The “rare” in rare earth elements came from frustrated 19th century chemists who decided they were uncommon after trying to isolate these atomically very similar elements. REES are also very hard to find in economic concentrations.
The Lanthanides are divided into light rare elements, LREE, and heavy rare earth elements, HREE. Light REE's are made up of the first seven elements of the lanthanide series - Lanthanum (La, atomic number 57), Cerium (Ce, atomic number 58), Praseodymium (Pr, atomic number 59), Neodymium (Nd, atomic number 60) Promethium (Pm, atomic number 61) and Samarium (Sm, atomic number 62).
HREEs are made up of the higher atomic numbered elements - Europium (EU, atomic number 63), Gadolinium (Gd, atomic number 64), Terbium (TB, atomic number 65), Dysprosium (Dy, atomic number 66), Holmium (Ho, atomic number 67), Erbium (Er, atomic number 68), Thulium (Tm, atomic number 69), Ytterbium (Yb, atomic number 70) and Lutetium (Lu, atomic number 71).
REEs with even atomic numbers have greater abundance than their odd numbered cousins. LREEs are more incompatible with other minerals and this makes them more strongly concentrated in the earth’s crust than the HREEs. In most rare earth deposits, the first four REE - La, Ce, Pr, and Nd - constitute 80 to 99 percent of the total.
REEs occur in a wide range of igneous, sedimentary and metamorphic rocks and in a broad range of mineral types including halides, carbonates, oxides and phosphates. But REE deposits are most commonly associated with late-stage vein and replacement mineralization either within carbonatites or the surrounding host rock. Most carbonatites are intrusive igneous rocks, this means that the rock masses contain more than 50% carbonate minerals, and cooled from a melt.
According to the geological literature there are about 600 known occurrences of carbonatites worldwide, but almost all are small and noncommercial.
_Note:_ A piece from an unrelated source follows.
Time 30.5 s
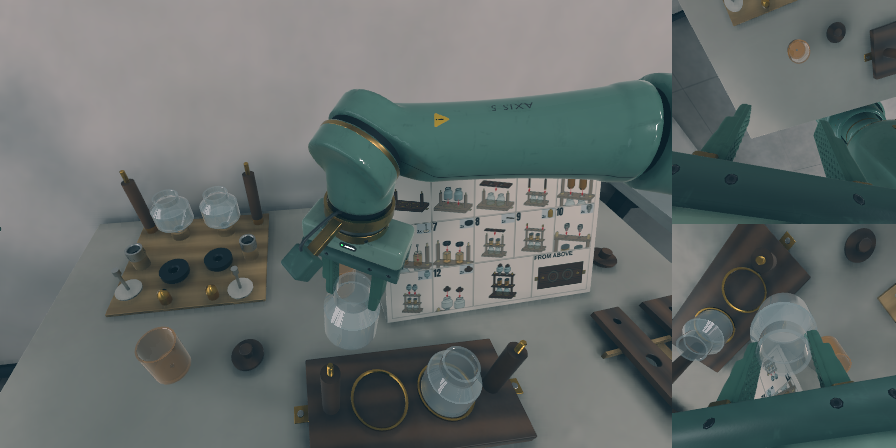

The principal economic sources of rare earths are the minerals bastnasite, monazite, and xenotime. Bastnasite and monazite are the primary source of LREE (Ce,La,and Nd) with monazite containing less La, more Nd and some HREE. Xenotime is dominated by the heavier HREE including y, Dy, Er, Yb, and Ho.
The bulk of the world's supply of rare earth elements comes from the mineral bastnasite. Bastnasite is a mixed lanthanide fluoro-carbonate mineral (Ln F CO3) that’s found in carbonatites.
Monazite, the single most common REE mineral generally contains elevated levels of thorium (Th). Thorium itself is only weakly radioactive but is accompanied by highly radioactive products like radium that can accumulate during processing.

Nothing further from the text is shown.